La buena boda no es una boda real, sino la que Sabine, enamorada de Edmond tras solo un par de conversaciones, ya planea con todo lujo de detalles. Y no solo la boda, sino la vida marital, con ella convertida en un ama de casa tradicional, a contracorriente de los tiempos. Sus amigas se escandalizan, y la tachan de neoconservadora, de contraria el feminismo. Pero Sabine, en un argumento sorprendente, quizá más feminista que ninguna, les razona que lo mismo da ser esclava de un marido que de un empresario que la explote. Que la esclavitud es el destino último e insoslayable hasta que no llegue la revolución proletaria. O sea, que no habrá feminismo sin socialismo, y viceversa.
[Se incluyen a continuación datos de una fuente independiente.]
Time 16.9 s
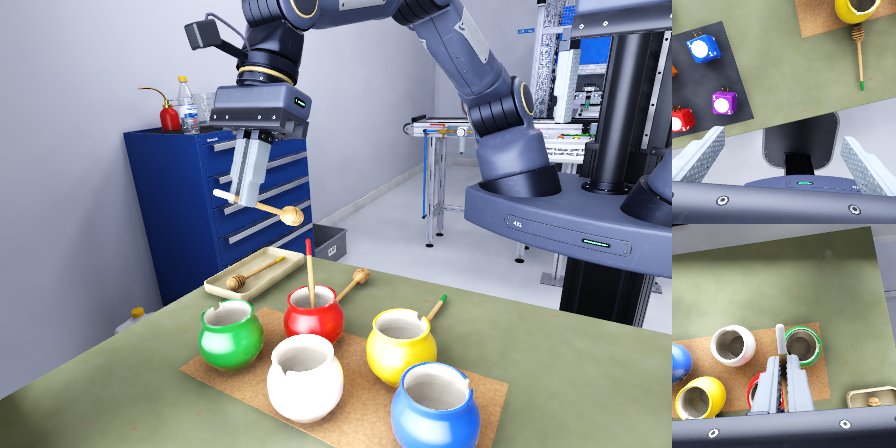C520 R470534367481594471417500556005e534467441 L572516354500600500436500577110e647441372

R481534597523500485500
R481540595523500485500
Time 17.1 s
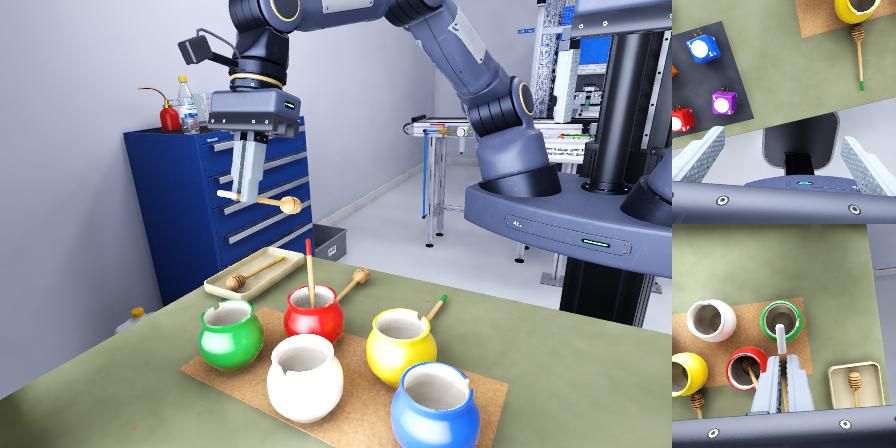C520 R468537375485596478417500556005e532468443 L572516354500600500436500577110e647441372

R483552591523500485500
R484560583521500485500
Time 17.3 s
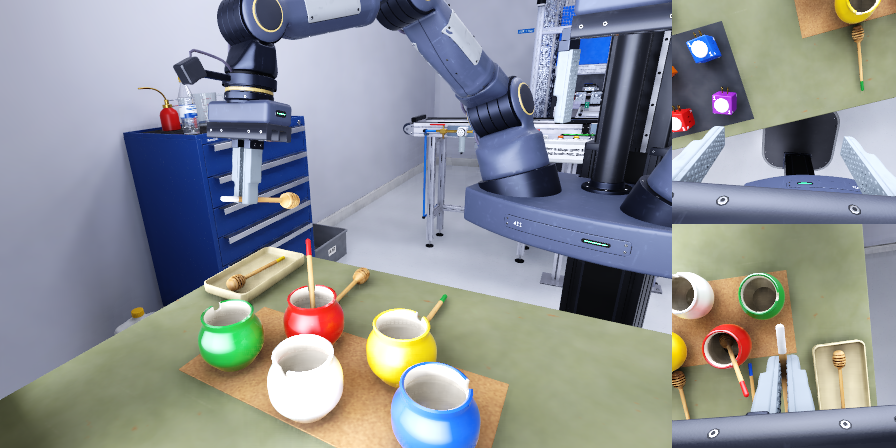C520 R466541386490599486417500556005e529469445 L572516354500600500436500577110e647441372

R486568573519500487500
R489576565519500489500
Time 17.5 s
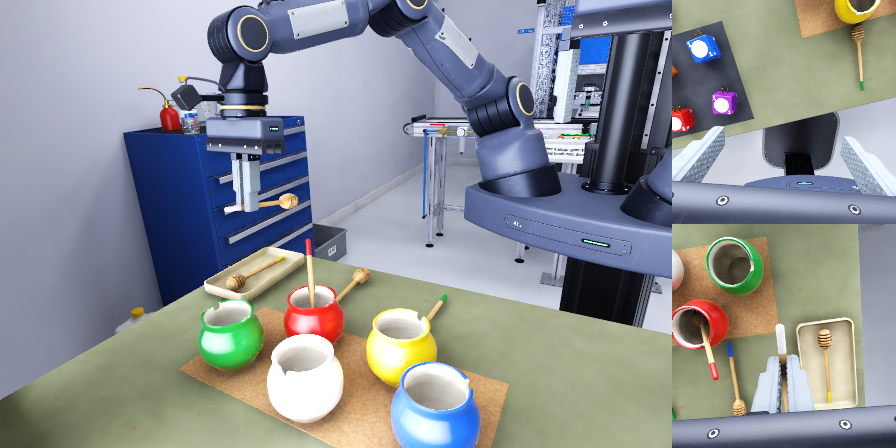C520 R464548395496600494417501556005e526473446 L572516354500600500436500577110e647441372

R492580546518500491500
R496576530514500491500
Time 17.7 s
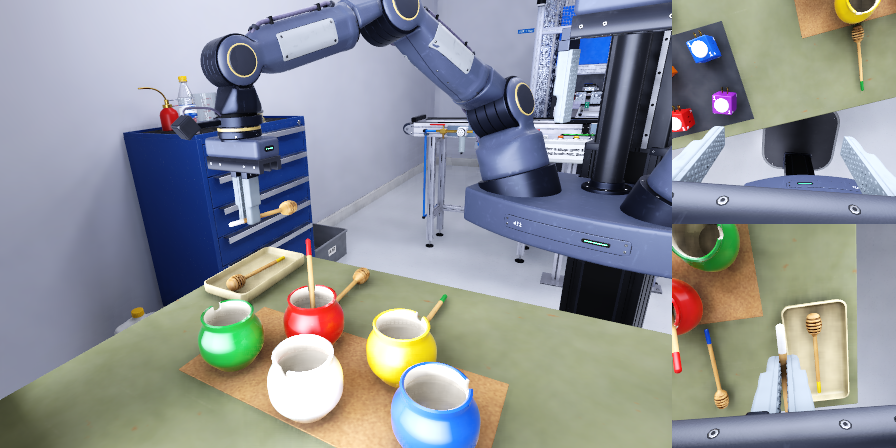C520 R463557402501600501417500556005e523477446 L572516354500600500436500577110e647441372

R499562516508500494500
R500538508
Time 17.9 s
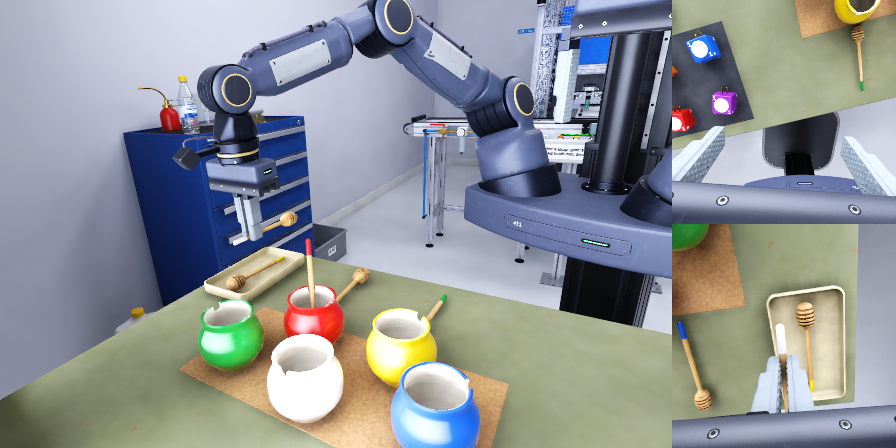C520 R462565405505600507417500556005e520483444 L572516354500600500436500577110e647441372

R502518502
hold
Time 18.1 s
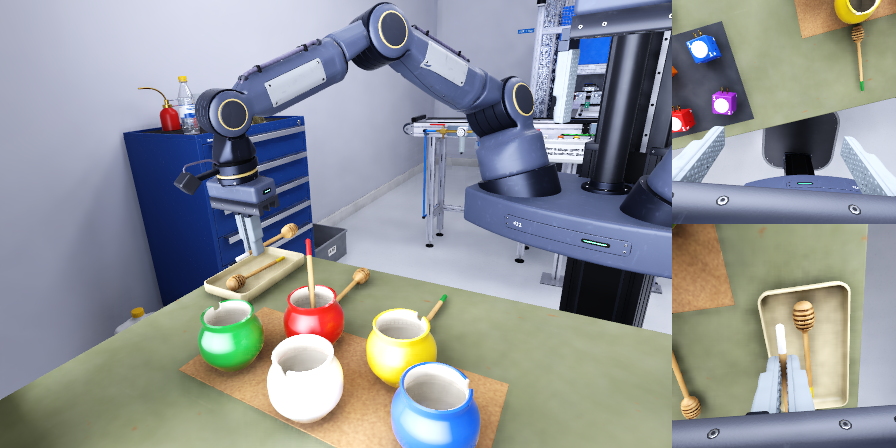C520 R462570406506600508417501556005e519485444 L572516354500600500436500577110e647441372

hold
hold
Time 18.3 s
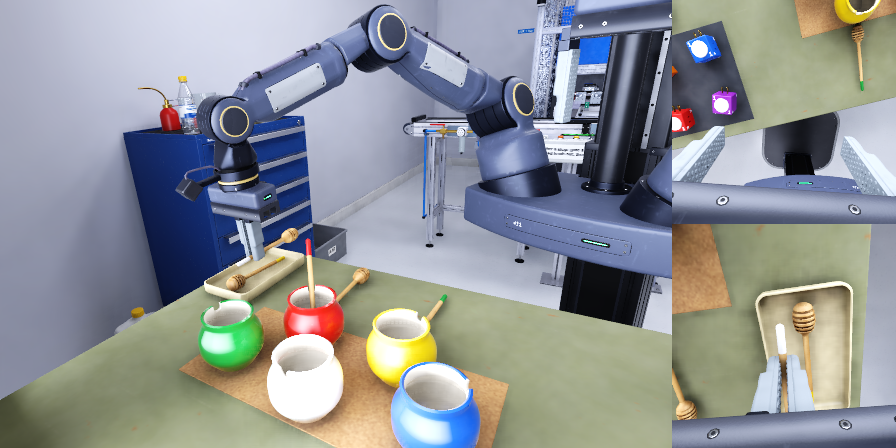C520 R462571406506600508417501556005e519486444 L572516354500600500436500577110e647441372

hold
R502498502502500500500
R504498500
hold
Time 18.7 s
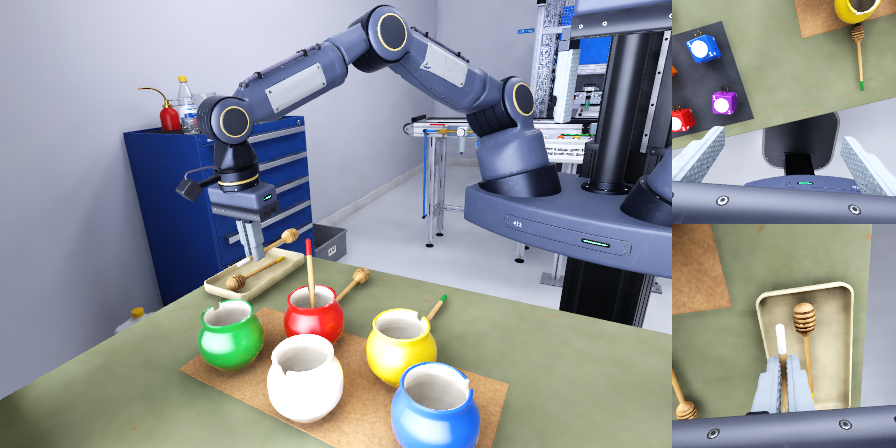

Sabine es una mujer extraña, ensimismada, ciega a las señales evidentes. Tiene, además, una amiga medio boba que la anima a perseverar cuando es obvio que el tal Edmond no está por la labor. Se dan todos los ingredientes necesarios para una tragedia morrocotuda si no fuera porque Sabine tiene una capacidad envidiable para engañarse a sí misma. Un ego más alto que la torre Eiffel, y más extenso que los viñedos de Burdeos. Capaz de construir todo tipo de castillos en el aire: los negativos y los positivos. Una desnortada de manual. Un caso clínico.